3. I explained all that. Buying time? Probably not - IMHO it was a power struggle against the West he just wanted to win, like a 3 year old arguing over eating their dinner. Definitely the idea of him having some wonder weapons would help other local nations be dissuaded from trying to take over his oil fields. Since he didn't really have an army left, it was kind of his only option that made sense.

But Clinton did offer support for the attack once it occurred, and blamed much of the problem on Russia and France's threatened veto of UN resolution.

Russia and France opposed this resolution and said they would veto it, because inspections are proceeding, weapons are being destroyed and there is therefore no need for a force ultimatum. Essentially they have decided Iraq presents no threat even if it never disarms, at least as long as inspectors are there.

The veto threat did not help the diplomacy. It's too bad, because if a majority of the security council had adopted the Blair approach, Saddam would have had no room for further evasion and he still might have disarmed without invasion and bloodshed. Now, it appears that force will be used to disarm and depose him.

A s Blair has said, in war there will be civilian was well as military casualties. There is, too, as both Britain and America agree, some risk of Saddam using or transferring his weapons to terrorists. There is as well the possibility that more angry young Muslims can be recruited to terrorism. But if we leave Iraq with chemical and biological weapons, after 12 years of defiance, there is a considerable risk that one day these weapons will fall into the wrong hands and put many more lives at risk than will be lost in overthrowing Saddam.
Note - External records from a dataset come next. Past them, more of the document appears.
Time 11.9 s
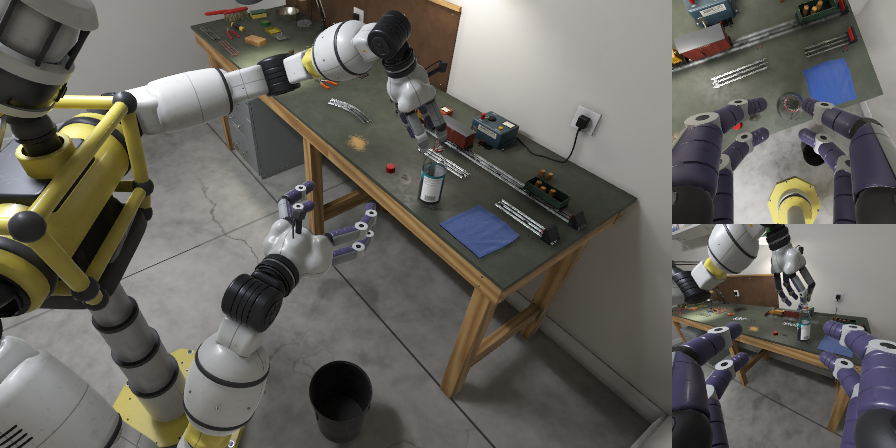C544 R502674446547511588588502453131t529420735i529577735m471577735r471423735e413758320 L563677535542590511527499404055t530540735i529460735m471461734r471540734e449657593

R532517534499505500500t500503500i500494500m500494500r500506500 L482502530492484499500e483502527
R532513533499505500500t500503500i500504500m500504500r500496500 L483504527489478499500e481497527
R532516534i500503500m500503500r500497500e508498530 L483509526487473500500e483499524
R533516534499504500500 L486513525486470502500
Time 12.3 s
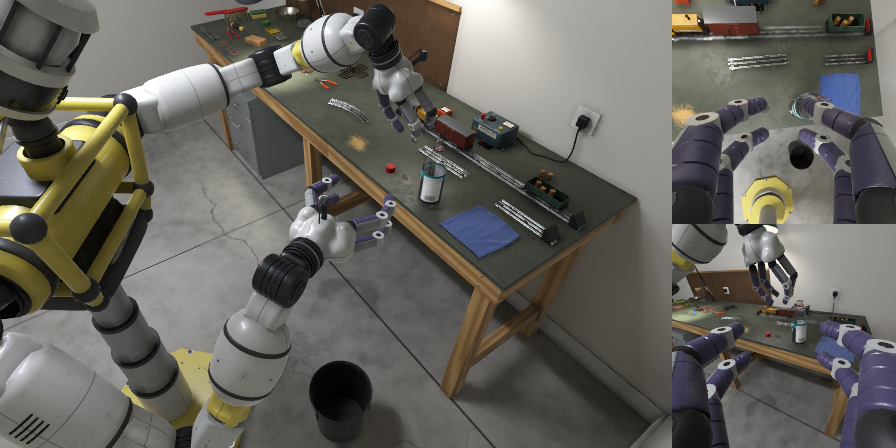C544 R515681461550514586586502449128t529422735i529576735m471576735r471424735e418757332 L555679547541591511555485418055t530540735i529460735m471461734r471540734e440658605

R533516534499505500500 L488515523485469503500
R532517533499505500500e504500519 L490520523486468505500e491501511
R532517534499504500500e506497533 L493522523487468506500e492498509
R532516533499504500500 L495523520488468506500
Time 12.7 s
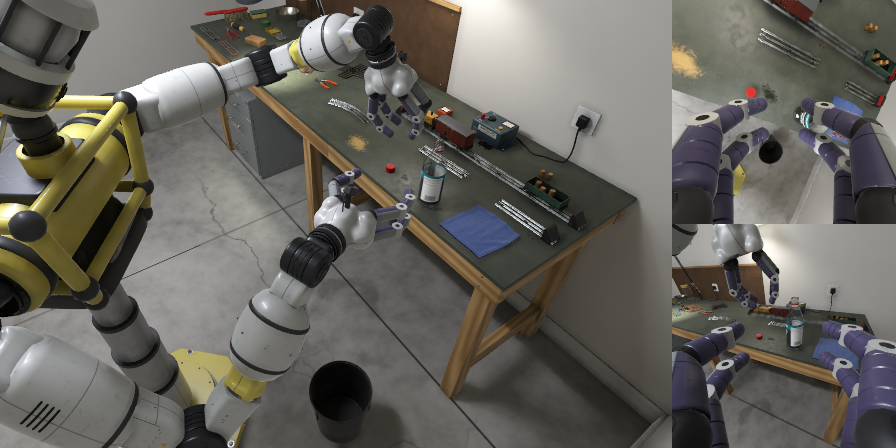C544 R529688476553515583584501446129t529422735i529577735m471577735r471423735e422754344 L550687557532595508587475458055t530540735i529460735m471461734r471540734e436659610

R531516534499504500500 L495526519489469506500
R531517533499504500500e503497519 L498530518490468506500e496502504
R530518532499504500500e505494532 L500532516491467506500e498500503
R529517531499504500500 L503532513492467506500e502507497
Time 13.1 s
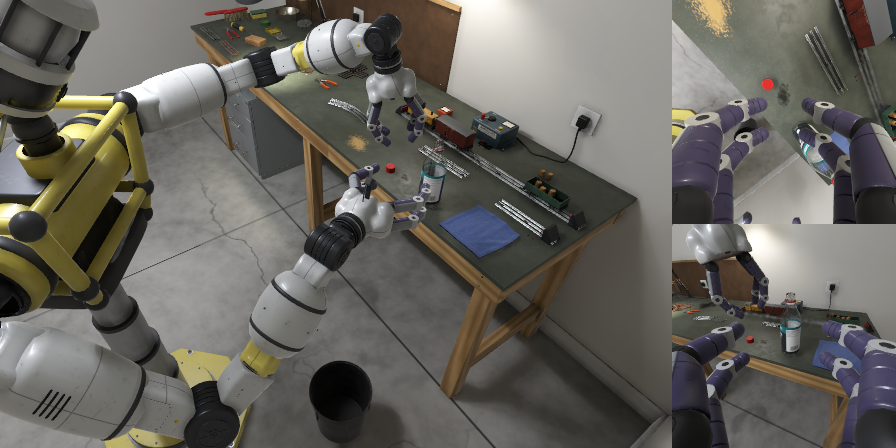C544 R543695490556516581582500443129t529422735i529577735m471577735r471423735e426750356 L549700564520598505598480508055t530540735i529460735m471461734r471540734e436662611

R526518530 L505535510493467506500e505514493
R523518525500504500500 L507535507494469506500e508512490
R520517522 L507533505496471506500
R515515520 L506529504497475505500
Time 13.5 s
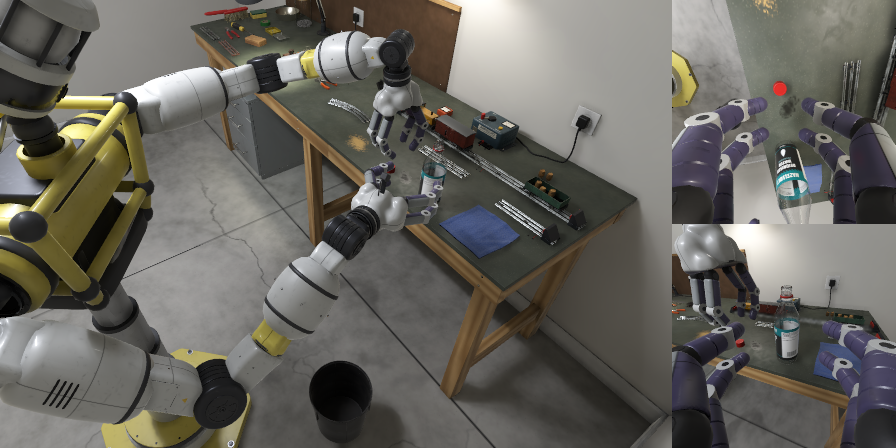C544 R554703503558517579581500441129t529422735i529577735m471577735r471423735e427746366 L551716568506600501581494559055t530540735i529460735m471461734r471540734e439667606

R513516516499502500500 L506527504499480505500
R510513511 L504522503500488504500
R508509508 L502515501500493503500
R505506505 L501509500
I wish that Russia and France had supported Blair's resolution. Then, Hans Blix and his inspectors would have been given more time and supprt for their work. But that's not where we are. Blair is in a position not of his own making, because Iraq and other nations were unwilling to follow the logic of 1441.

In the post-cold war world, America and Britain have been in tough positions before: in 1998, when others wanted to lift sanctions on Iraq and we said no; in 1999 when we went into Kosovo to stop ethnic cleansing. In each case, there were voices of dissent. But the British-American partnership and the progress of the world were preserved. Now in another difficult spot, Prime Minister Blair will have to do what he believes to be right. I trust him to do that and hope that Labor MPs and the British people will too.